Years ago when I’d known Charlie only peripherally I’d heard he’d been admitted to Holy Cross Hospital. I decided to visit him and braced myself to face a lonely patient in a drab setting. What I found instead was a room overflowing with merrymakers. Charlie was propped up in bed, sporting a vintage indigo kimono and festive scarf, laughing and eating with chopsticks from a blue and white porcelain bowl.
Recently, I accompanied him on a trip to Greeley, Colorado. At a local diner, more than one burly overall-wearing ‘old boys’ gave Charlie (in bright lobster patterned chef pants, clashing checkered shirt, and wide-brimmed Panama hat) one of those, “You ain’t from around here” glares. But the fact is, Charlie was born and raised in Greeley.
From an early age he owned horses and as a teen went riding into the Rocky Mountains for over night trips. From horses he moved on to drinking and cars. “Because of the beer drinking and hotrods, I was shipped off to Kemper Military School in Booneville, Missouri,” recalls Strong, “which my father, an admirer of Will Rogers who had attended Kemper, thought would straighten me out. It didn’t.”
Eventually, he headed to Climax, Colorado, to work at molybdenum mine on a 13,000-foot high pass. “On one particularly uninspired occasion, I smuggled dynamite out and set it off in a cornfield. Luckily I wasn’t political at this point or I’d have been a natural recruit for the Weather Underground,” Charlie said with a smile. Back at the mine he set a dynamite charge and wasn’t far enough away when it blew. “I got hit and my hard hat got cracked by flying ore. I made a horizontal exit in a muck train.”
You might say he literally blew onto the art scene because after that, he moved to San Francisco to attend the California School of Fine Art. There he was inspired by the likes of Ed Corbett, Jack Jefferson, Hassel Smith, Clay Spohn, Richard Diebenkorn, Robert Machesney, and Mary Fuller. Charlie is perhaps best know for the Abstract Expressionist paintings he created during his years in the Bay area. His massive volume of work includes painting, sculpture, and ceramics – much of which is devoted to heroic and anti-heroic icons like Joan of Arc, Cervantes (monumental sculpture outside the Albuquerque Museum), Rasputan, James Joyce, Ezra Pound, and a current series on the White Rose German anti-fascist students.

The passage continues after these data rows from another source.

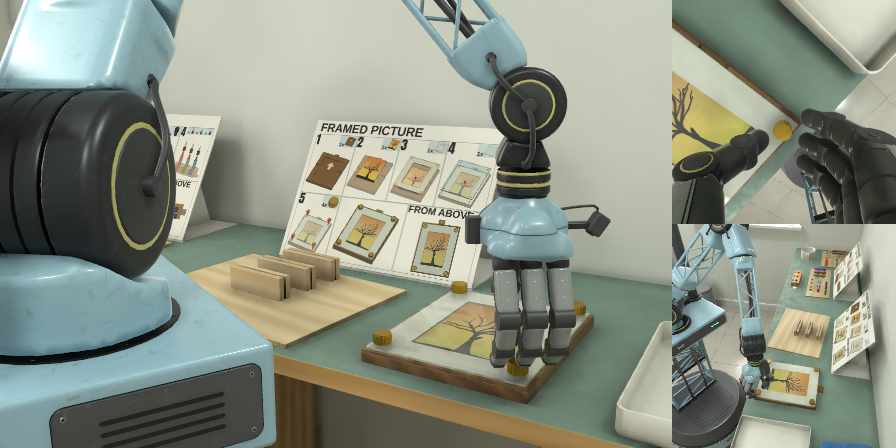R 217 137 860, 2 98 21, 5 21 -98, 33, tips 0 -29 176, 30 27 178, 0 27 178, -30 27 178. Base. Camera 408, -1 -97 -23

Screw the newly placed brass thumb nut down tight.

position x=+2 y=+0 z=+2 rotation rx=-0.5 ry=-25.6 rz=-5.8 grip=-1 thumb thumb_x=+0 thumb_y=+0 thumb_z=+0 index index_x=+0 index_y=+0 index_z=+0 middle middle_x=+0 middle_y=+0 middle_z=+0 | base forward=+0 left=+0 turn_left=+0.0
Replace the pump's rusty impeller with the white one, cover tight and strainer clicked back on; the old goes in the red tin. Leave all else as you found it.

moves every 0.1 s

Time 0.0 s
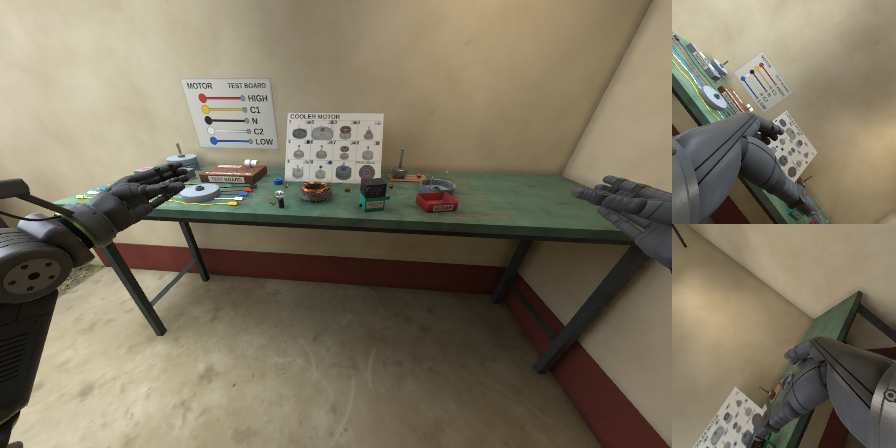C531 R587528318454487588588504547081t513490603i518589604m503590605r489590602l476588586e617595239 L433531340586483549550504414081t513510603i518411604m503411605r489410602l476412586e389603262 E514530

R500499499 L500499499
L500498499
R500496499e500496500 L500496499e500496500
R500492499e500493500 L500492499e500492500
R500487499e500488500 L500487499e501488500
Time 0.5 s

The Charlie I’ve come to know is sensitive spirit with a contagious laugh, insatiable curiosity, and an endearing ability to see the best in people. His friend Jennifer Lynch, I feel, perfectly captured his playful personality in a photo she took in Florence. There he is, dressed in overcoat, gloves and beret, sprawled out in a dry water basin beneath an ancient stone lion’s head. He is grinning from ear to ear. Another of his friends, neighbor Cris Pulos, once wrote that “Charles is that iconic image of the true artist: brilliant, well read, sharp dresser, wine connoisseur, a friend, great sense of humor and very fine taste in art, music and lovers.”
Located in sage foothills, Charlie’s home was built to resemble the Ranchos de Taos church. The house, which Father Bill (McNichols) dubbed “Museo de Strong,” contains an eclectic collection of Asian, American, Indian, Mexican, Cuban art and artifacts. In the midst of all of this visual wonder is, perhaps, a piece that Charlie prizes most. It is from a school in Burma he helped build and named in honor of his late friend Mildred Tolbert. On 5-foot banner are the faces of radiant young Burmese children and a sentiment many of us in Taos and beyond share. It reads, simply, “Thank you, Charlie!”